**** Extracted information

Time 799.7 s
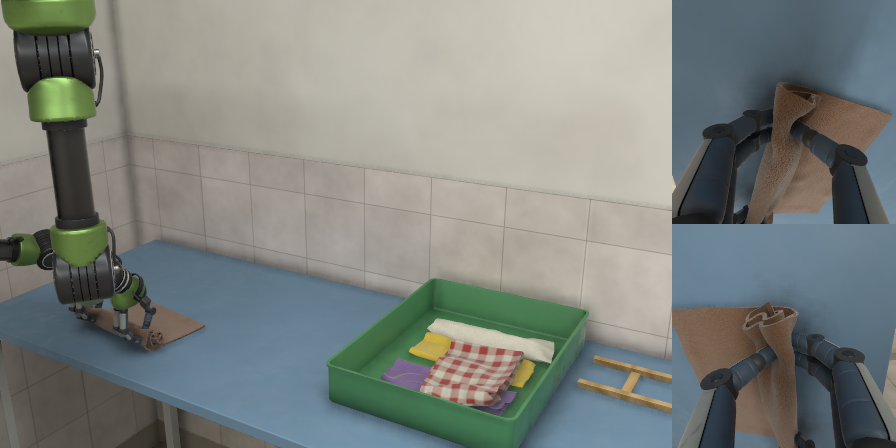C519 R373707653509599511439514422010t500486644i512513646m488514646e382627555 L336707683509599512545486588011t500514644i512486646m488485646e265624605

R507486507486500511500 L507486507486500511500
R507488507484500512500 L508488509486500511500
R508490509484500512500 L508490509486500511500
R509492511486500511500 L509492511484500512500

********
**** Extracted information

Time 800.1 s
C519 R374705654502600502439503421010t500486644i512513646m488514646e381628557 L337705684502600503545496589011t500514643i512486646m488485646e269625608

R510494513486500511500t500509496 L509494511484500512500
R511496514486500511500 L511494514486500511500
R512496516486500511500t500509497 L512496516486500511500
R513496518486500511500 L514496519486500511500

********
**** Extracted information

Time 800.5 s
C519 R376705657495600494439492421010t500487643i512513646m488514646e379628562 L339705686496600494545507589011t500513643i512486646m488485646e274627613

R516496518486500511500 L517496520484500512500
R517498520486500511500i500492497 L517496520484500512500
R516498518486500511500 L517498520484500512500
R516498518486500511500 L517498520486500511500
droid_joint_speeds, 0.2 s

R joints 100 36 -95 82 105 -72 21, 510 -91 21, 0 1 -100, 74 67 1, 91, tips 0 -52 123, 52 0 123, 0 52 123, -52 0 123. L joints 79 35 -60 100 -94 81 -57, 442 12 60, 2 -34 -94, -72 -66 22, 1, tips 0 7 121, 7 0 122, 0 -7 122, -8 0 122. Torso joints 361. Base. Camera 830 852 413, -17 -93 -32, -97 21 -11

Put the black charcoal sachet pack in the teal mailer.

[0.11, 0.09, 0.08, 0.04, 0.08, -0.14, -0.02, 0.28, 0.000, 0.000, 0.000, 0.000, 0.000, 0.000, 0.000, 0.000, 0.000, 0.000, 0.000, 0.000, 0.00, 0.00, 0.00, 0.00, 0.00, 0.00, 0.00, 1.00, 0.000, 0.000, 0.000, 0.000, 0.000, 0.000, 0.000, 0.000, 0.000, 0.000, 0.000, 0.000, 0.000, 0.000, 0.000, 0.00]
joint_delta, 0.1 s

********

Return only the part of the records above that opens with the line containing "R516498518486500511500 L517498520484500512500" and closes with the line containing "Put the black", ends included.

R516498518486500511500 L517498520484500512500
R516498518486500511500 L517498520486500511500
droid_joint_speeds, 0.2 s

R joints 100 36 -95 82 105 -72 21, 510 -91 21, 0 1 -100, 74 67 1, 91, tips 0 -52 123, 52 0 123, 0 52 123, -52 0 123. L joints 79 35 -60 100 -94 81 -57, 442 12 60, 2 -34 -94, -72 -66 22, 1, tips 0 7 121, 7 0 122, 0 -7 122, -8 0 122. Torso joints 361. Base. Camera 830 852 413, -17 -93 -32, -97 21 -11

Put the black charcoal sachet pack in the teal mailer.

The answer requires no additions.